The URLs where the file can be downloaded.

Type

list of str

dataset

The name of the dataset that the file is part of.

Type

str

name

The name of the file.

Type

str

size

The size of the file in bytes.

Type

int

Methods:

download(dest_folder)

Download the file.

local_file(dest_folder)

Return the path to the local file after download.

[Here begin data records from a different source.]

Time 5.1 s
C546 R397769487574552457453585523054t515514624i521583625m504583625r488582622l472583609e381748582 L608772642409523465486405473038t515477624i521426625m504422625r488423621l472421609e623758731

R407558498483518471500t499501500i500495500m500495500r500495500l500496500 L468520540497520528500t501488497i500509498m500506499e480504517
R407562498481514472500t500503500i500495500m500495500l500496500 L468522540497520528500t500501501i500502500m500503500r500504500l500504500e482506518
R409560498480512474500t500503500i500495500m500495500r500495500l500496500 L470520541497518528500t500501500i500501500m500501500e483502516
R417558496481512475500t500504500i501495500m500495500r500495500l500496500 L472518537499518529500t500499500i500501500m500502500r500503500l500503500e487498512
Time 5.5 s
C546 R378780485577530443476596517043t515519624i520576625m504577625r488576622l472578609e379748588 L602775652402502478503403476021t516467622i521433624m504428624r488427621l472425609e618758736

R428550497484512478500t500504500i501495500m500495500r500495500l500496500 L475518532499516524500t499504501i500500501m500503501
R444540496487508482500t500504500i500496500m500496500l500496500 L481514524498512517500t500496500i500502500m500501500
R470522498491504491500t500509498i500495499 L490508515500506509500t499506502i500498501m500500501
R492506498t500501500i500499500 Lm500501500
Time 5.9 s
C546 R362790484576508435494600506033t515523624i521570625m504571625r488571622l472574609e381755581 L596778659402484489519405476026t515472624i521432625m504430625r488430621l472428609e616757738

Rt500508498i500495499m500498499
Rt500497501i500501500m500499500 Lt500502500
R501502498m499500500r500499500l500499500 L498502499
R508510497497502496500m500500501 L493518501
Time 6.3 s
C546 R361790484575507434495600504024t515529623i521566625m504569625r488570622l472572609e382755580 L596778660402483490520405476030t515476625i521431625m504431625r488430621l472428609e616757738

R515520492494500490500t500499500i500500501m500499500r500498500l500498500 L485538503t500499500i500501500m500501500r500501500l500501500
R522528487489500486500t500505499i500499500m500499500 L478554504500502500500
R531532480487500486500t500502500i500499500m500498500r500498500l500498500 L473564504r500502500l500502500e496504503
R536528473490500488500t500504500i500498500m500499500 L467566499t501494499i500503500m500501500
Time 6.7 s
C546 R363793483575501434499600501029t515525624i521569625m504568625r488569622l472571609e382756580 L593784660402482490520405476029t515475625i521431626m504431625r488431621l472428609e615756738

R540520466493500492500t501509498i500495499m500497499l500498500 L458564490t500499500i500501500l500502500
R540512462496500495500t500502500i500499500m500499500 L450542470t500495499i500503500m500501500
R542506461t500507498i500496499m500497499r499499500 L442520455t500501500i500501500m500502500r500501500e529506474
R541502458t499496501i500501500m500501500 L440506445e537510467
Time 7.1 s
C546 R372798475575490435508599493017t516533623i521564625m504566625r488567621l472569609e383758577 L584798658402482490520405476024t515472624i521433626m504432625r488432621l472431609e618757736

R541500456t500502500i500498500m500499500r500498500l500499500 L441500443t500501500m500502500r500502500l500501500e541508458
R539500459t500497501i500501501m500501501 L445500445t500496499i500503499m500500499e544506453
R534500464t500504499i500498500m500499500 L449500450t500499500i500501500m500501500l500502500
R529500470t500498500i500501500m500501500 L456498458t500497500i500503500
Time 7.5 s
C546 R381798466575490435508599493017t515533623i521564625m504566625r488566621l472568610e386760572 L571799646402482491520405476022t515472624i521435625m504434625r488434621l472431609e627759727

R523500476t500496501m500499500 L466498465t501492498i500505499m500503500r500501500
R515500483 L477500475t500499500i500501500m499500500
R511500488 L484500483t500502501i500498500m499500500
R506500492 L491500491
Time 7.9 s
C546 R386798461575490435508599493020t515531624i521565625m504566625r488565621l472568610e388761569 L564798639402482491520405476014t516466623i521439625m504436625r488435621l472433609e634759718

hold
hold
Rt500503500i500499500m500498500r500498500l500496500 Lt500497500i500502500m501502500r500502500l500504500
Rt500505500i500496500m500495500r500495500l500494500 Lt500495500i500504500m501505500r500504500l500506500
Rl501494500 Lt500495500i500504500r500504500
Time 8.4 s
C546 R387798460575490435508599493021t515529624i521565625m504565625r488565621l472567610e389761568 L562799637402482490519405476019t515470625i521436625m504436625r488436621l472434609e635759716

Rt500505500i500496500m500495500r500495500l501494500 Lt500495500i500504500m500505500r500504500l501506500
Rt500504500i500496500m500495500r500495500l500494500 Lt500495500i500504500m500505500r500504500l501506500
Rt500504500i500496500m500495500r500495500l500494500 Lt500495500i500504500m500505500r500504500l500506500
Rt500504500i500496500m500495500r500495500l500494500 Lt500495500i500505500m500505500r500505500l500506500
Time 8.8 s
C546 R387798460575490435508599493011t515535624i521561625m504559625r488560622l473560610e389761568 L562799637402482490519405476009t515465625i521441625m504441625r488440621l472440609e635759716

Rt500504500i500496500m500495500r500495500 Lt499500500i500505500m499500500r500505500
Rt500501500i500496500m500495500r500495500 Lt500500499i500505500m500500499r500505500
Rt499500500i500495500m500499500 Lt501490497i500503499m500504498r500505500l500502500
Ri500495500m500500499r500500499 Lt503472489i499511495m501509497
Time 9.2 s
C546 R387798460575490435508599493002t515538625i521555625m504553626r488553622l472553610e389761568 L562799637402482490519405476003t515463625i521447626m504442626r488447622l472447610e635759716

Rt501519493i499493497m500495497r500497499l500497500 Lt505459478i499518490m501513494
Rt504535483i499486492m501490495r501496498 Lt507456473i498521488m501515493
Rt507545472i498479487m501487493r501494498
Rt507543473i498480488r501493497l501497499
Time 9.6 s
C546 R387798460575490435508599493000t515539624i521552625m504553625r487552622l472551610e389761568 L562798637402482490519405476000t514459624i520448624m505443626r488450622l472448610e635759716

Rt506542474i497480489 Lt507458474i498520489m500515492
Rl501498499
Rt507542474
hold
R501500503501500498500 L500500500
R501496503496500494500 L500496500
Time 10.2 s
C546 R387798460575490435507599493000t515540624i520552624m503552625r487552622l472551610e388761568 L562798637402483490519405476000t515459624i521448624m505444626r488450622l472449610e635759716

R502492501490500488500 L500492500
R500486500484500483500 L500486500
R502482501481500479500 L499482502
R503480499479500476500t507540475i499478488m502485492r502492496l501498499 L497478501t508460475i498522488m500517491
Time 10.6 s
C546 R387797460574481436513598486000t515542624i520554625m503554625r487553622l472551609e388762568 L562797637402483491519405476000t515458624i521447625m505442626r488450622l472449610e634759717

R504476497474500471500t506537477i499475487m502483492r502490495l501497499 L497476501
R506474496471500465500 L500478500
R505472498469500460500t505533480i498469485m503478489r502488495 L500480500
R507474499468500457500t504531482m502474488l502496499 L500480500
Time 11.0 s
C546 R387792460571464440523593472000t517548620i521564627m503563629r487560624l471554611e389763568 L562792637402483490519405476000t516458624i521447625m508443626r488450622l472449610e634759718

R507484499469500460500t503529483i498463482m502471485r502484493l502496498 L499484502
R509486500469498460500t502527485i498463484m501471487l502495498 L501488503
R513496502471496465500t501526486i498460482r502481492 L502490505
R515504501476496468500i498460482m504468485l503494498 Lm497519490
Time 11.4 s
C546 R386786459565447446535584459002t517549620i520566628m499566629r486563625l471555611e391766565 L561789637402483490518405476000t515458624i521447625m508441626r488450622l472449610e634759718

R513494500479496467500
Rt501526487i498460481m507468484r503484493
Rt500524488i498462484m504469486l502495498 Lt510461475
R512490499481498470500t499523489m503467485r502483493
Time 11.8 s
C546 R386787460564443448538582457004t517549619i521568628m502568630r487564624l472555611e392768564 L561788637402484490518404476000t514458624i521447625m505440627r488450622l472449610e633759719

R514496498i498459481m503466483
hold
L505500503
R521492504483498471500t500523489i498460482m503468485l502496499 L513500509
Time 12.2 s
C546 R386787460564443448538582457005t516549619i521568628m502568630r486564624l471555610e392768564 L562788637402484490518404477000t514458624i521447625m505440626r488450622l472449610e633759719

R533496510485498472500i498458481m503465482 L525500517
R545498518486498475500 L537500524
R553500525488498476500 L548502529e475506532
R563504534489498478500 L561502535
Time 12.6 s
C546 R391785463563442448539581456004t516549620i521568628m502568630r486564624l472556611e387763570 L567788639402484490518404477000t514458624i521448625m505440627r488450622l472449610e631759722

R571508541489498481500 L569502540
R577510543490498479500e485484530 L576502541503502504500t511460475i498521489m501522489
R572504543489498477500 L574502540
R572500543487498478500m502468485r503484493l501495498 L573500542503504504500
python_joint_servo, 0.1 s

download(dest_folder)[source]

Download the file.

Parameters

dest_folder (Path) – The destination folder.

Raises

DownloadError: – Raised if downloading the file failed.

Returns

The path where the file will be located after download.

Return type

Path

local_file(dest_folder)[source]

Return the path to the local file after download.

Parameters

dest_folder (Path) – The destination folder.

Returns

The path where the file will be located after download.

Return type

Path

esmvalcore.esgf.facets

Module containing mappings from our names to ESGF names.

Data:

DATASET_MAP

Cache for the mapping between recipe/filesystem and ESGF dataset names.

FACETS

Mapping between the recipe and ESGF facet names.

Functions:

create_dataset_map()

Create the DATASET_MAP from recipe datasets to ESGF dataset names.

esmvalcore.esgf.facets.DATASET_MAP = {'CMIP3': {}, 'CMIP5': {'ACCESS1-0': 'ACCESS1.0', 'ACCESS1-3': 'ACCESS1.3', 'CESM1-BGC': 'CESM1(BGC)', 'CESM1-CAM5': 'CESM1(CAM5)', 'CESM1-CAM5-1-FV2': 'CESM1(CAM5.1,FV2)', 'CESM1-FASTCHEM': 'CESM1(FASTCHEM)', 'CESM1-WACCM': 'CESM1(WACCM)', 'CSIRO-Mk3-6-0': 'CSIRO-Mk3.6.0', 'GFDL-CM2p1': 'GFDL-CM2.1', 'MRI-AGCM3-2H': 'MRI-AGCM3.2H', 'MRI-AGCM3-2S': 'MRI-AGCM3.2S', 'bcc-csm1-1': 'BCC-CSM1.1', 'bcc-csm1-1-m': 'BCC-CSM1.1(m)', 'fio-esm': 'FIO-ESM', 'inmcm4': 'INM-CM4'}, 'CMIP6': {}, 'CORDEX': {}, 'obs4MIPs': {}}

Cache for the mapping between recipe/filesystem and ESGF dataset names.

esmvalcore.esgf.facets.FACETS = {'CMIP3': {'dataset': 'model', 'ensemble': 'ensemble', 'exp': 'experiment', 'frequency': 'time_frequency', 'short_name': 'variable'}, 'CMIP5': {'dataset': 'model', 'ensemble': 'ensemble', 'exp': 'experiment', 'mip': 'cmor_table', 'product': 'product', 'short_name': 'variable'}, 'CMIP6': {'dataset': 'source_id', 'ensemble': 'variant_label', 'exp': 'experiment_id', 'grid': 'grid_label', 'mip': 'table_id', 'short_name': 'variable'}, 'CORDEX': {'dataset': 'rcm_name', 'domain': 'domain', 'driver': 'driving_model', 'ensemble': 'ensemble', 'exp': 'experiment', 'frequency': 'time_frequency', 'short_name': 'variable'}, 'obs4MIPs': {'dataset': 'source_id', 'frequency': 'time_frequency', 'short_name': 'variable'}}

Mapping between the recipe and ESGF facet names.

esmvalcore.esgf.facets.create_dataset_map()[source]

Create the DATASET_MAP from recipe datasets to ESGF dataset names.

Run python -m esmvalcore.esgf.facets to print an up to date map.